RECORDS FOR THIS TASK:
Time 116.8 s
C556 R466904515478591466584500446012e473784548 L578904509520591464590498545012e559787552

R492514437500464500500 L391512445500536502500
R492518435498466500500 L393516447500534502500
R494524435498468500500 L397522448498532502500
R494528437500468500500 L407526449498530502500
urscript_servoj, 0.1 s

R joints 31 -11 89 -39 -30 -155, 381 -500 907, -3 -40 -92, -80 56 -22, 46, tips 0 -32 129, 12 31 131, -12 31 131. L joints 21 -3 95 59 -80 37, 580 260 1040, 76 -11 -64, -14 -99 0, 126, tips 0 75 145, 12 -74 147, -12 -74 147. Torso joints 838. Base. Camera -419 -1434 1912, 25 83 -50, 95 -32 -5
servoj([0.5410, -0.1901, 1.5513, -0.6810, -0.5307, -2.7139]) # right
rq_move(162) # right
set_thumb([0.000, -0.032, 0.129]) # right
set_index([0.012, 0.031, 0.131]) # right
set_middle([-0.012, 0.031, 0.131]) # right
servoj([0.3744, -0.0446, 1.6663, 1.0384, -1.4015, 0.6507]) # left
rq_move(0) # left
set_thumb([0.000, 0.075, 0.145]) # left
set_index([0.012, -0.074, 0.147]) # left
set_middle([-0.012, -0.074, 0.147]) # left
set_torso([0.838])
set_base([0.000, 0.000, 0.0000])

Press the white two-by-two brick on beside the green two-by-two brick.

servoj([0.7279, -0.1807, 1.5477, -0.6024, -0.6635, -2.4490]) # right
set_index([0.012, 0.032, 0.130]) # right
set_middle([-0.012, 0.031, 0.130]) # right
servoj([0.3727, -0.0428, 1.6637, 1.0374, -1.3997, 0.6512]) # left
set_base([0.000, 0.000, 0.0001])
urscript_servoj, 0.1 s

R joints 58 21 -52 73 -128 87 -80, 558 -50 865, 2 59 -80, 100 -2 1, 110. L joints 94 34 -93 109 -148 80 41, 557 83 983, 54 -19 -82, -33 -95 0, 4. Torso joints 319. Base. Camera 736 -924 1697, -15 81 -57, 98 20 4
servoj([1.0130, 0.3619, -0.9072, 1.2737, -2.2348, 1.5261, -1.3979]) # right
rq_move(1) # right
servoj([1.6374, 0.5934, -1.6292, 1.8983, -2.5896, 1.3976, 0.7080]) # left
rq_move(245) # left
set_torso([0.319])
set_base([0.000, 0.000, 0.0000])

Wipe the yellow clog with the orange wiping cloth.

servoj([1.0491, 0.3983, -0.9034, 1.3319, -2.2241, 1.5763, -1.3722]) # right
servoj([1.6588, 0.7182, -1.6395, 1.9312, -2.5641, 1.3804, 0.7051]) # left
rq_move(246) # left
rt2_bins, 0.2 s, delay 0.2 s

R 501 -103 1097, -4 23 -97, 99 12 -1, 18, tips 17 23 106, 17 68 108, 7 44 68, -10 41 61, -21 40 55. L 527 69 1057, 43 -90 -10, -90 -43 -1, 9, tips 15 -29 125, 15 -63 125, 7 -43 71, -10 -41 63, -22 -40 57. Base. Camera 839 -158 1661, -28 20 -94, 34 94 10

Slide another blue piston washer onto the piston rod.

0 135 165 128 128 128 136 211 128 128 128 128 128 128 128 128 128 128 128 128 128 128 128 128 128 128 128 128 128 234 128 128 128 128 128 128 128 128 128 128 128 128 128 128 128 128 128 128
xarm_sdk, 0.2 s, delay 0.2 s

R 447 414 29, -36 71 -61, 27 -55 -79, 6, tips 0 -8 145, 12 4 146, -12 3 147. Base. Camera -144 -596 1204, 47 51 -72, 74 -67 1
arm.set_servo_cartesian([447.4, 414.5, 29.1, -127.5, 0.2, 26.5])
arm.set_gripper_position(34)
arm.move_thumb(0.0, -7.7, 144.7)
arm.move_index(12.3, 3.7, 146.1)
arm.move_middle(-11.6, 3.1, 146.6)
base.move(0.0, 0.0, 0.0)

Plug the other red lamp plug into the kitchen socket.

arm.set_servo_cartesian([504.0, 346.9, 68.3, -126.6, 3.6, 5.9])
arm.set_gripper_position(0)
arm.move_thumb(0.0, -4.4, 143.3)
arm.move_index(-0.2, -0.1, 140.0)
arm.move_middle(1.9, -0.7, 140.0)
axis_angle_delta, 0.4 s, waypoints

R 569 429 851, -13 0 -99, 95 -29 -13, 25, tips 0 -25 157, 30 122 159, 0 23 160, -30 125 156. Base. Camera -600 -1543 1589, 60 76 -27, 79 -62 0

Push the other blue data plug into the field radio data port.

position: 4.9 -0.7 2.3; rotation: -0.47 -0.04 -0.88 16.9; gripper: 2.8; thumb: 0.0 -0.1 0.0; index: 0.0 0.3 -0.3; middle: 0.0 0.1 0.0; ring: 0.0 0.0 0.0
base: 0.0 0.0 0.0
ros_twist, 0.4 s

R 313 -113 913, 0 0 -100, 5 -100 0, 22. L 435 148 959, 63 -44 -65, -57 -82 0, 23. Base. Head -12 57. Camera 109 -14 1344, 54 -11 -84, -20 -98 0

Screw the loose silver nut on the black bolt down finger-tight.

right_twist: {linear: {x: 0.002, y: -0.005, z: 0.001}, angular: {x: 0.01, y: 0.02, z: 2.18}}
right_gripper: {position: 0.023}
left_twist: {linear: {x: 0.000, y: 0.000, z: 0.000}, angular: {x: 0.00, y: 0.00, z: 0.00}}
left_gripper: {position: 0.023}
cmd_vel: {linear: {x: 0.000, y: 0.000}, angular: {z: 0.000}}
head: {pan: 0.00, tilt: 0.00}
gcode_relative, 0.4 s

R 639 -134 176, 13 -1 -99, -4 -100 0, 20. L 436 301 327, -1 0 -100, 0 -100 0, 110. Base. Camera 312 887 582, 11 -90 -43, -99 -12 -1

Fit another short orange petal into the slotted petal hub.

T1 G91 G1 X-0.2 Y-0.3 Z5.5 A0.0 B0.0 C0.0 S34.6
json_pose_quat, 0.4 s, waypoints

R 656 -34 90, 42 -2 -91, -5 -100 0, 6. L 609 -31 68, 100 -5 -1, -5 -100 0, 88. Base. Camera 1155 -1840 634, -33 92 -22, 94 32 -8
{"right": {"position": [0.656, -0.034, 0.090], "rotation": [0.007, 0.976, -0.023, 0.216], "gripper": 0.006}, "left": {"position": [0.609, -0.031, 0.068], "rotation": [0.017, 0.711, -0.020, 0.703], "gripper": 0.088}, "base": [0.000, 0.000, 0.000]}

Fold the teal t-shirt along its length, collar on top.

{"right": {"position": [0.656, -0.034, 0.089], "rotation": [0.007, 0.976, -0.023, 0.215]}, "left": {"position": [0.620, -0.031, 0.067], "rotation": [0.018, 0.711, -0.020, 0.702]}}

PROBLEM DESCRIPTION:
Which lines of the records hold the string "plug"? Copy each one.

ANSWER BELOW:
Plug the other red lamp plug into the kitchen socket.
Push the other blue data plug into the field radio data port.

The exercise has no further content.